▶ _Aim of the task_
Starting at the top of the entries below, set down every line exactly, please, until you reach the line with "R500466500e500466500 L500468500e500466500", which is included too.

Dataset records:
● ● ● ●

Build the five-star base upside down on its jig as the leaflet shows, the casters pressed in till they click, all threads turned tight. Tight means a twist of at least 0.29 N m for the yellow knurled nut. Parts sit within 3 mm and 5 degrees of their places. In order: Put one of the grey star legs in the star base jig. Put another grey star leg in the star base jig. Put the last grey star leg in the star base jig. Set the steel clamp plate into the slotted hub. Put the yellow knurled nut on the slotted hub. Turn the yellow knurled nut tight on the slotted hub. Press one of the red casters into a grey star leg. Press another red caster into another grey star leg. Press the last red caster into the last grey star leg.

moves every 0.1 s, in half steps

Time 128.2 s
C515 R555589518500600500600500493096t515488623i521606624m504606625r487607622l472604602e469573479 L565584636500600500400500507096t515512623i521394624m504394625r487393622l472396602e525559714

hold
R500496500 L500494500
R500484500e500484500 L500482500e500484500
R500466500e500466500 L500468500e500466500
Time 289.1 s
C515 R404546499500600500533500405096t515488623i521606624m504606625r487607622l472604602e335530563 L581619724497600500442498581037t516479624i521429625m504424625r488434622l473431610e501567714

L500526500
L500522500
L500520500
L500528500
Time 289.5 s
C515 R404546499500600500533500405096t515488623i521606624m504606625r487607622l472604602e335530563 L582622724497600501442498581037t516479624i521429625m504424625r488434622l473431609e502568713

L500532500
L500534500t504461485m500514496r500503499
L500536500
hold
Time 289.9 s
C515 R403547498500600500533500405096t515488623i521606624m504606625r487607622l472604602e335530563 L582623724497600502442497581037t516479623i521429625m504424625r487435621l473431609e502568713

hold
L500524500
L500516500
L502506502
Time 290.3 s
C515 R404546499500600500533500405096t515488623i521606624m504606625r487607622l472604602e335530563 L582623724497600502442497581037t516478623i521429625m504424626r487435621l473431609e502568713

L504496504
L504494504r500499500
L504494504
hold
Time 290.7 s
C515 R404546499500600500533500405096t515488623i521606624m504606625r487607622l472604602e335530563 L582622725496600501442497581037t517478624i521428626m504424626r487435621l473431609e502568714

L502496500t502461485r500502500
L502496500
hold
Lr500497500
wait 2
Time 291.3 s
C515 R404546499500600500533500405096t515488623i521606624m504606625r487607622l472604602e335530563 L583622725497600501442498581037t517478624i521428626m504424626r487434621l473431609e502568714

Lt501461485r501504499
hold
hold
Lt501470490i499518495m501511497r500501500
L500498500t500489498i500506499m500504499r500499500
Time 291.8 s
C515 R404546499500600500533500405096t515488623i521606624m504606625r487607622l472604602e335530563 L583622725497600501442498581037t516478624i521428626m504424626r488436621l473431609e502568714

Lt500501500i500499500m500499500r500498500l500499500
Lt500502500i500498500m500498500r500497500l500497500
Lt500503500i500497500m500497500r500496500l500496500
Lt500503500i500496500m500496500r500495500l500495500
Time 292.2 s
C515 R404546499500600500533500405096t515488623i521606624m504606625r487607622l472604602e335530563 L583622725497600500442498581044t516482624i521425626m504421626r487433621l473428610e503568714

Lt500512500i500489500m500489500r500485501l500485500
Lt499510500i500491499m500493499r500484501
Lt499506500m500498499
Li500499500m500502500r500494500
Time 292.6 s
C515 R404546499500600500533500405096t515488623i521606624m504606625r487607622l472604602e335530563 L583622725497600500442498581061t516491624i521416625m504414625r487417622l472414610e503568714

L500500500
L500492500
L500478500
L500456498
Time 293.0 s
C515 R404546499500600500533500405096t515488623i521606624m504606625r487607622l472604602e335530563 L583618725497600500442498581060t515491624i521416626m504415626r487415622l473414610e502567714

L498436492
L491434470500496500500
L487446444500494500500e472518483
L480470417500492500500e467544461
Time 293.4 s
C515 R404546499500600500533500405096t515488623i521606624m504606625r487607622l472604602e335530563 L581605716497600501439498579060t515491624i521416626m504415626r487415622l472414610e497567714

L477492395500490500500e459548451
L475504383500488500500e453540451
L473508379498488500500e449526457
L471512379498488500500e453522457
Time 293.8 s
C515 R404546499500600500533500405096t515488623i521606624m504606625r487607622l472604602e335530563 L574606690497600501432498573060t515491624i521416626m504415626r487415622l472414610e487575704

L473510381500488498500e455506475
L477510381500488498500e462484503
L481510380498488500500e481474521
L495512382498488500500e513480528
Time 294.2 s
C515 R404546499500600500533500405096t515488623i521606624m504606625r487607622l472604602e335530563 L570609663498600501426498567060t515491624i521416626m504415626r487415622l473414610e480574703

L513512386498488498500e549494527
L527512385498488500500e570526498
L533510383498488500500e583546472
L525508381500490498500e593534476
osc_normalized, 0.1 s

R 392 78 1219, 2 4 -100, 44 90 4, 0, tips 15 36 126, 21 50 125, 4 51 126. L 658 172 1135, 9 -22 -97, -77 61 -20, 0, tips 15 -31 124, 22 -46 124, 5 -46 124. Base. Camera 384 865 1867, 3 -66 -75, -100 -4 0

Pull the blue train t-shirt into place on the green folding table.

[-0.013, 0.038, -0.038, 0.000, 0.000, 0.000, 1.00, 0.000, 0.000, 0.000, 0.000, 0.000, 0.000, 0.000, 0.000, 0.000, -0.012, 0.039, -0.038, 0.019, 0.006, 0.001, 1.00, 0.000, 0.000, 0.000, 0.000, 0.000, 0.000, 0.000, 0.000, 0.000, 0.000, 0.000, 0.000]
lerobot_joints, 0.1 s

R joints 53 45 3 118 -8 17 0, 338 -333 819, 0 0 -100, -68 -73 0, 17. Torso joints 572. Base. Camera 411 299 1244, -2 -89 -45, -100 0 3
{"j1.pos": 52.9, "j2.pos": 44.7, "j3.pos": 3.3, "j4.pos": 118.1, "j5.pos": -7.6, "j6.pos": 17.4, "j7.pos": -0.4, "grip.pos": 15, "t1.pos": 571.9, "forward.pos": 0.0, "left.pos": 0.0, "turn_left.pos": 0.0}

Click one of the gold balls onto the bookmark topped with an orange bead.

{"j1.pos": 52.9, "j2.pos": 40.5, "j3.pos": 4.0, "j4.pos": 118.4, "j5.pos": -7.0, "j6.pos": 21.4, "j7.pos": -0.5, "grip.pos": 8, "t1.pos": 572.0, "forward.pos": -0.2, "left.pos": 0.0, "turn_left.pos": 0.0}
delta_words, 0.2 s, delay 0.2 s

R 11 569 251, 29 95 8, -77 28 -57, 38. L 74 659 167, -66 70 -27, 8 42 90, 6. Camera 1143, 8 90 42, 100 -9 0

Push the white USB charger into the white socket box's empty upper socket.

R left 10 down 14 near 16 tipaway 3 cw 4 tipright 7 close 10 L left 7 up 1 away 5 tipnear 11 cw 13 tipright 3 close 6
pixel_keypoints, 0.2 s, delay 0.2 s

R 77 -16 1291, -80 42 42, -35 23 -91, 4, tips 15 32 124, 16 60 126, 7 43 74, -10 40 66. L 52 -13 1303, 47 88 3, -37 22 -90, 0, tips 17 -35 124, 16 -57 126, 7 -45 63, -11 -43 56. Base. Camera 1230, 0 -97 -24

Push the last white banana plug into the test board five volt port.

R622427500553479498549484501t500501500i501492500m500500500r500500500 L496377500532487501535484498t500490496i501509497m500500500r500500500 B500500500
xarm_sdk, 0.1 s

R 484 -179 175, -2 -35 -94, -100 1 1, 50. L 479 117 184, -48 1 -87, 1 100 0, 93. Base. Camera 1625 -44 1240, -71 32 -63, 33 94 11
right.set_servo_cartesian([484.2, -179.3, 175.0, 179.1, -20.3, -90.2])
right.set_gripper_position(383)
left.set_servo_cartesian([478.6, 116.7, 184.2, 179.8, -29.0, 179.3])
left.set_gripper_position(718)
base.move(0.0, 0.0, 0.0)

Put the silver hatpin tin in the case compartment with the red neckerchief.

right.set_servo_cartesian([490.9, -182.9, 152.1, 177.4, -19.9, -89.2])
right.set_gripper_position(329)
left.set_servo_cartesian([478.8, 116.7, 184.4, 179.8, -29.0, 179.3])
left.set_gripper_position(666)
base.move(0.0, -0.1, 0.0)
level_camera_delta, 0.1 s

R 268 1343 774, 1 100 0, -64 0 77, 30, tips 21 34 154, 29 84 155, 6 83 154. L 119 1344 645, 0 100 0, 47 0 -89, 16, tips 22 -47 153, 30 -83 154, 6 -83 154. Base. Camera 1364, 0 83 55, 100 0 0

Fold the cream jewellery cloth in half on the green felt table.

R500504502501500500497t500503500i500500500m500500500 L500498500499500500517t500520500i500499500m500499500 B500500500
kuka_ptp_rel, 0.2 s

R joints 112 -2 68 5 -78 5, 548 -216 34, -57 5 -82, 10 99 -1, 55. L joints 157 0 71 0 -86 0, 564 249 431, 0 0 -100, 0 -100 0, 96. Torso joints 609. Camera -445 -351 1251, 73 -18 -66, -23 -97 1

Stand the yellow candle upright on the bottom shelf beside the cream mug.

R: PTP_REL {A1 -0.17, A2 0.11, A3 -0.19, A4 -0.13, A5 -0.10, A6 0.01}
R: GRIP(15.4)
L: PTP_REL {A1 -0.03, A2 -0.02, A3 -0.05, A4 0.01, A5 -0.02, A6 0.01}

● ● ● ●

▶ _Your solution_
Build the five-star base upside down on its jig as the leaflet shows, the casters pressed in till they click, all threads turned tight. Tight means a twist of at least 0.29 N m for the yellow knurled nut. Parts sit within 3 mm and 5 degrees of their places. In order: Put one of the grey star legs in the star base jig. Put another grey star leg in the star base jig. Put the last grey star leg in the star base jig. Set the steel clamp plate into the slotted hub. Put the yellow knurled nut on the slotted hub. Turn the yellow knurled nut tight on the slotted hub. Press one of the red casters into a grey star leg. Press another red caster into another grey star leg. Press the last red caster into the last grey star leg.

moves every 0.1 s, in half steps

Time 128.2 s
C515 R555589518500600500600500493096t515488623i521606624m504606625r487607622l472604602e469573479 L565584636500600500400500507096t515512623i521394624m504394625r487393622l472396602e525559714

hold
R500496500 L500494500
R500484500e500484500 L500482500e500484500
R500466500e500466500 L500468500e500466500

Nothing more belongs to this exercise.